Higher Institute of Applied Sciences and Technology (HIAST)
- Type: Public university
- Established: 1983
- Director: Mohammed Wael AlKhaled
- Location: Damascus and Aleppo, Syria
- Website: hiast.edu.sy/en

= Higher Institute of Applied Sciences and Technology (Damascus) =

Higher Institute

The Higher Institute of Applied Sciences and Technology (HIAST) (الْمَعْهَدُ الْعَالِي لِلْعُلُومِ التَّطْبِيقِيَّةِ وَالتِّكْنُولُوجِيِّ) is center of excellence for higher education, research & development in Damascus, Syria. It is linked to the Syrian Scientific Studies and Research Center.

==Background==
HIAST was established in 1983 with the aim to qualify personnel to conduct scientific and technological research in all applied sciences and technology fields, so they can participate in the scientific and economic process in Syria. HIAST provides opportunities to make progress in applied research fields by joining courses to be awarded the degree of bachelor's degree, engineering diploma, master and doctorate.

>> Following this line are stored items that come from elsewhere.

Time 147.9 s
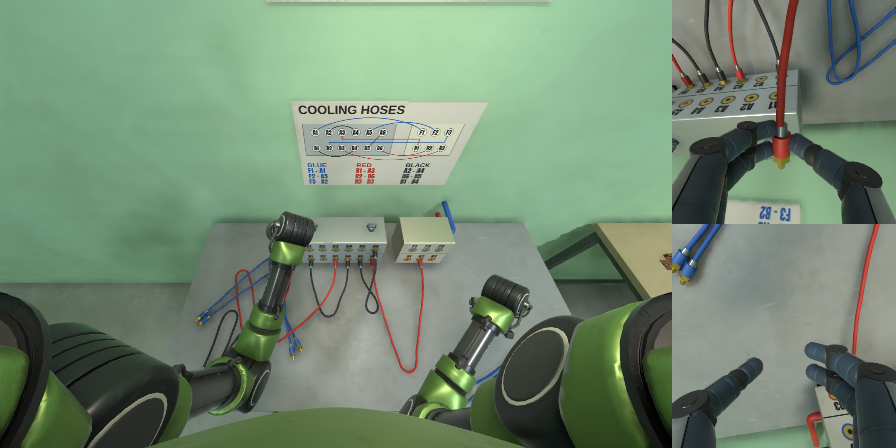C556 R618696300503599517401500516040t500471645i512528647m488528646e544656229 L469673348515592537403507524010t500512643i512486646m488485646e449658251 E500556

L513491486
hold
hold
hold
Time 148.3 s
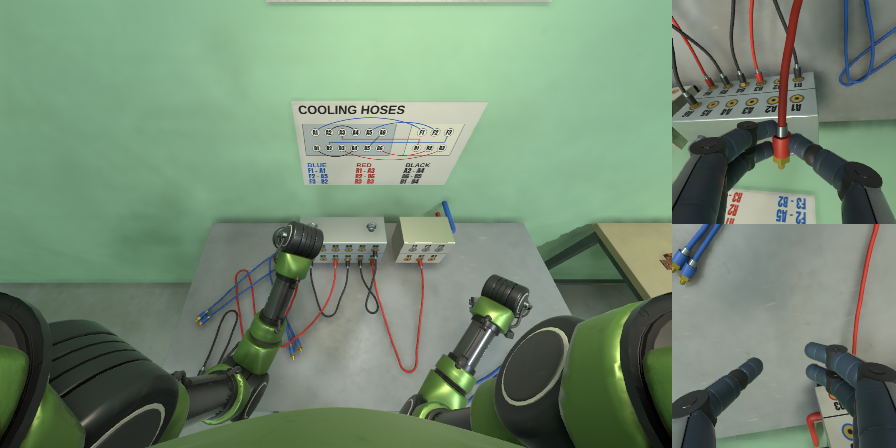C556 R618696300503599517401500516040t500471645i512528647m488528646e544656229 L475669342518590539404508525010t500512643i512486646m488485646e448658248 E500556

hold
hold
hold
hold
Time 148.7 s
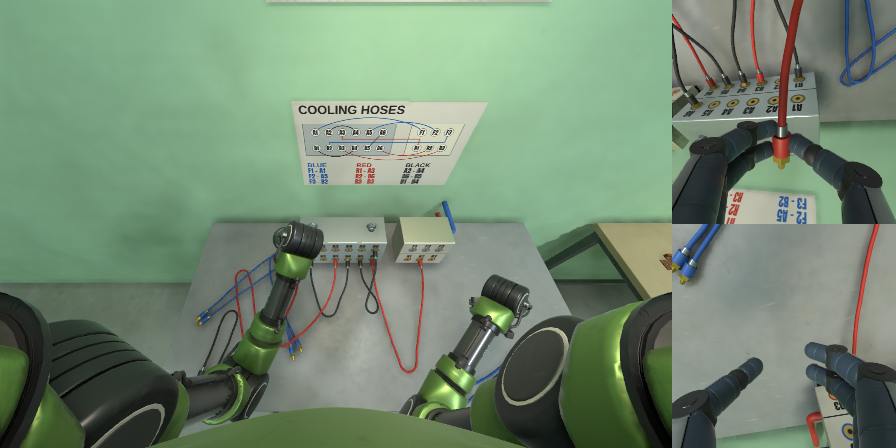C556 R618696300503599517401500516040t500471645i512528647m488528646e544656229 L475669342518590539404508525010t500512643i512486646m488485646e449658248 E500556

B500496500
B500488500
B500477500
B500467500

HIAST is the academic interface for the military Syrian Scientific Studies and Research Center, but not a base for military research. According to the United States Department of the Treasury, the institution provides training to engineers associated with CERS with the Syrian program to develop weapons of mass destruction, as well as programs to develop its missile systems. For this reason, the United States government announced the imposition of sanctions on the institution.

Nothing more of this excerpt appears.